2Tom Wolfe’s determination “to be a writer or an artist when I grew up” came, he says in this 2002 interview with me, by the age of six or seven, from watching his agronomist father write a regular column for industry and from what he admits was a “desire for the attention.” Journalist, novelist, essayist, artist and in all mediums a scathing social critic, Wolfe not only garnered the world’s attention for his vivid, accessible writing and drawings, but for his sartorial elegance—creating a legendary image for himself in his bespoke cream or white (or, as for this interview, black and white houndstooth) suits.

3Acknowledging that he was a better artist than a writer in his early years—he didn’t publish his first book until he was 35—he started publishing drawings when he was still a reporter for the Springfield (Mass.) Union, the first ones being courtroom drawings when he was assigned to cover a murder trial. It was in that context when he learned that drawing and listening could not be done simultaneously. When drawing he heard nothing of what was transpiring in the courtroom and if he paid attention to what was said he couldn’t draw. Subsequently Wolfe’s drawings began to appear in The Washington Post and the New York Herald Tribune, and for four years, in Harper’s magazine. Eventually they were collected and published under the title In Our Time (1980).

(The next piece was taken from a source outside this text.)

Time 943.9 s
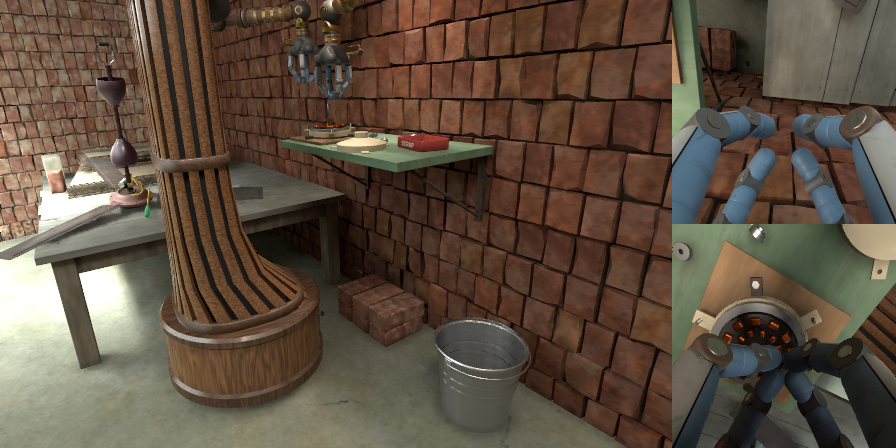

4Wolfe famously used the techniques of fiction to dramatize his New Journalism, and used journalistic truths to create realistic fiction. And we find the same effort for real life accuracy in his drawings as well as his writings. He learned anatomy from studying the boxers in Ring magazine, but unable to see their gloved hands he “became a fiend about hands,” working hard to get them right in every sort of complicated position, and declares that he’s never respected an artist who can’t do hands. Unsurprisingly, the artists he held in the highest regard were the classically trained contributors to Simplicissimus, the German magazine of social satire.

5Echoing dozens of the other subjects in my book, The Writer’s Brush, Paintings, Drawings, and Sculpture by Writers, Wolfe contrasts the pleasures of drawing with the struggle of writing, which he describes as “artificial—taking sounds and converting them to symbols on a page and hoping they’ll resonate with an unknown reader.” Yet, it’s criticism of his art that stings the most. Untroubled by critiques of his writing, if someone found a drawing “awful” it would be “crushing.” That said, the quality of a drawing or painting is, Wolfe observes, quickly apparent and “you don’t fool yourself.” It is very different with writing and many is the night, he admits, when he’s gone to bed thinking he’s produced something of value, only to read it on awaking and wonder “what was I thinking?”

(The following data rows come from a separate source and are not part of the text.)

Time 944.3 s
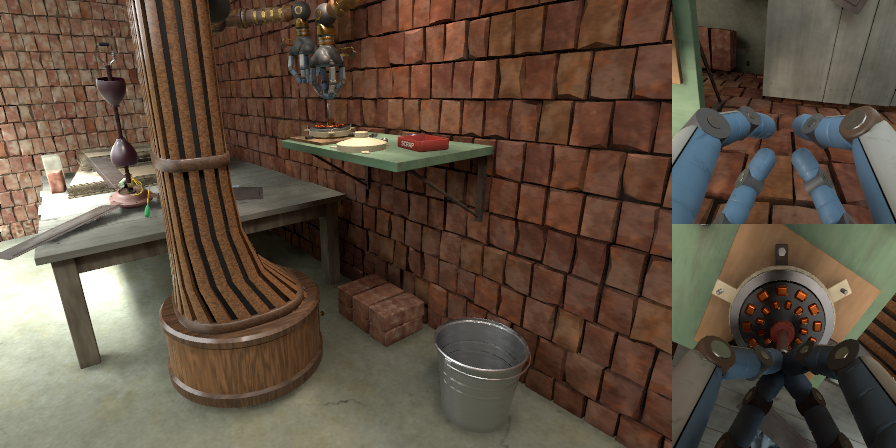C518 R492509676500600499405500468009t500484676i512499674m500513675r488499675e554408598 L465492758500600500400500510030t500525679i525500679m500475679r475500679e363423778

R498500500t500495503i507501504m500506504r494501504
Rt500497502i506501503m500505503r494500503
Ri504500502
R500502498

6A cum laude graduate of Washington and Lee, Wolfe got a Ph.D. in American Studies from Yale. His life was filled with awards and honors for his reportage, his fiction, and his art, including Washington Newspaper Guild and Columbia Journalism Awards, the National Book Critics Circle Award and the American Institute of Arts and Letters award for excellence in literature. He received D.F.A. degrees from the Minneapolis College of Art (1971) and the School of Visual Arts (1987) and honorary doctorates from Johns Hopkins and Washington and Lee, among others.

Transcript of Tom Wolfe’s Interview, 2002

7https://www.youtube.com/​watch?v=Fqs6rExCGLI

Writing versus Drawing

8I find writing so hard, I really do. I can’t imagine anything more difficult. Drawing is a lot more fun because you see the results quickly and you usually don’t fool yourself when you’re drawing or painting whereas in writing…writing is very artificial. You’re taking sounds and converting them to symbols on a page and hoping that this combination of visual symbols which is really auditory in origin, are going to resonate with some unknown reader. As a result it’s easy to fool yourself, and many is the time I’ve gone to bed at night in high spirits thinking I’ve written just…just fabulous stuff during the day, and I wake up in the morning and look at it thinking oh my God what was I thinking?

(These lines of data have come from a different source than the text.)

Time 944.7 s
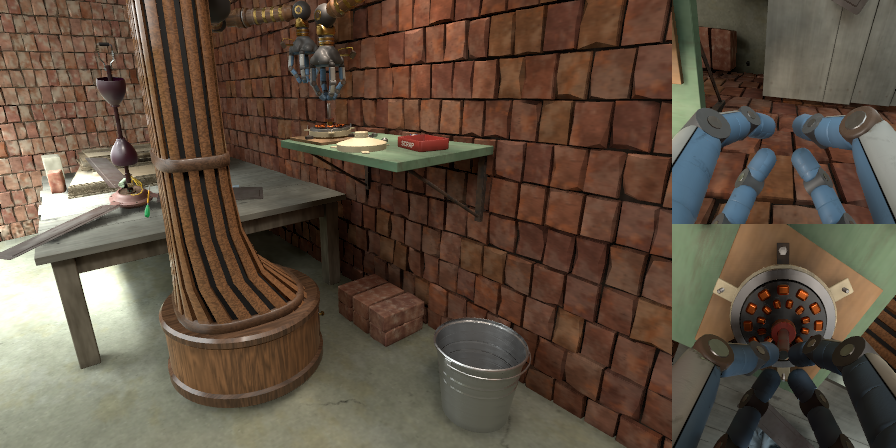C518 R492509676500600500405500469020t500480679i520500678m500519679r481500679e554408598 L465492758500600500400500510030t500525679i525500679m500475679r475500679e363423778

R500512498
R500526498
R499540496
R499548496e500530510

9I don’t feel any terrific vanity about what I write. I think I can take criticism much more easily in what I write but if, you know, if somebody tells me that a drawing is awful – few people will tell you that – it’d be much more crushing. When I was very young – five, six, seven years old – I decided that I wanted to be either a writer or an artist and my mother encouraged me a lot in art. My father was a scientist, was editing a magazine called The Southern Planter, and every week he would write an editorial or something for the magazine, and I thought that was quite magical. I’d see him at home writing on these yellow legal pads. And so these two things were sort of going back and forth.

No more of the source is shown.